Allah l’Exalté avait interdit cette pratique au Saint Prophète Muhammad (s.a.w.) ces « savants », s’arrogent le droit de commettre toutes les atrocités imaginables au nom d’Allah. Cela concerne en particulier ceux du Pakistan.

Anas bin Malik rapporte que des gens médisaient au sujet de Malik bin Douhsham devant le Saint Prophète Muhammad (s.a.w.). Sur ce, il répondit : « Ne parlez pas en mal de mes compagnons. »

En retournant de la bataille de Tabouk, le Saint Prophète Muhammad (s.a.w.) s’arrêta à Dhu’l-‘Awân, non loin de Médine : il y reçut la révélation au sujet de la mosquée Dirâr (le centre d’une rébellion). Il convoqua Malik Bin Douhsham et Ma’an bin ‘Adi, et il leur ordonna de se rendre à la mosquée Dirâr. Malik Bin Douhsham et Ma’an bin Adi se dirigèrent rapidement vers la tribu des Banu Salim, qui était la tribu du premier. Il dit à Ma’an bin ‘Adi de lui donner quelques instants afin qu’il prenne de chez lui de quoi faire du feu. Il partit et retourna avec quelques branches sèches de dattier enflammées. Ensuite ils partirent vers la mosquée Dirâr entre l’heure de Maghrib et d’Isha, selon un récit. Ils y mirent le feu et la réduisirent en cendres.
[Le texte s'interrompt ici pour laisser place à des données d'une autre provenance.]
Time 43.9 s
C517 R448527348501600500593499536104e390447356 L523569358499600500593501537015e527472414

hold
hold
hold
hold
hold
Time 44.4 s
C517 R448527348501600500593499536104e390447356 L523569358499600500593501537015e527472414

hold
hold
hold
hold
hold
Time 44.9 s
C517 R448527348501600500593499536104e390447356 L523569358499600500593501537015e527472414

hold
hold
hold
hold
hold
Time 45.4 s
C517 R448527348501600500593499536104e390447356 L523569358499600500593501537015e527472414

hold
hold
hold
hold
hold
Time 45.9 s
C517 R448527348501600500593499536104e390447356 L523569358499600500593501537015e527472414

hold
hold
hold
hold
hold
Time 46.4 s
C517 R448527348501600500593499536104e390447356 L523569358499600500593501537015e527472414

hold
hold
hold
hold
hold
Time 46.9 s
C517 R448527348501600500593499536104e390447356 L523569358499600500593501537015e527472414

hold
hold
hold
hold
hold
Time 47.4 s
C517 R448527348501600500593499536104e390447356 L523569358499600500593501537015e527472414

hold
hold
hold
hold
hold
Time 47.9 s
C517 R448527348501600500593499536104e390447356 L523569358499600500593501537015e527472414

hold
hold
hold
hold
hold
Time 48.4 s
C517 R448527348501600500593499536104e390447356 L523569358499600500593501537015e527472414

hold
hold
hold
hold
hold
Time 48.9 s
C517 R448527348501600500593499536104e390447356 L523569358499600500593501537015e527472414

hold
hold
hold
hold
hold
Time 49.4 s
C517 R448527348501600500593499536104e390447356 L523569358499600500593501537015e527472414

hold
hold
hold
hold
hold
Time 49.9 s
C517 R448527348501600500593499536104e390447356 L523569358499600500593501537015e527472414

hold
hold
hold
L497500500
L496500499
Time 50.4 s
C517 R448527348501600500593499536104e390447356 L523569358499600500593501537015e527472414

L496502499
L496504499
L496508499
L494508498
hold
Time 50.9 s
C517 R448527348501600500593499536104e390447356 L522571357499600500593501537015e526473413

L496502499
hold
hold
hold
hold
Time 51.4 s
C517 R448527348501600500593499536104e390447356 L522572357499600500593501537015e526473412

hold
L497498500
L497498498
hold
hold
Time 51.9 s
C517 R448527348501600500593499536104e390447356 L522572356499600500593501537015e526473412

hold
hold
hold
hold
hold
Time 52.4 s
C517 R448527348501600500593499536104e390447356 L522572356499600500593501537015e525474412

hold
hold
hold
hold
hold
En raison d’un quelconque malentendu des compagnons – nous ne pouvons pas non plus émettre des doutes à leur sujet – ils pensaient que Malik Bin Douhsham avait pris un mauvais chemin, et ils l’accusèrent d’hypocrisie. Or, cette même personne, sur ordre divin, a détruit le centre des hypocrites.

Qu’Allah exalte le rang de ses compagnons, et qu’Il nous permettre d’accomplir notre introspection, afin que nous sachions jusqu’à quel degré nous sommes en train d’appliquer les commandements divins.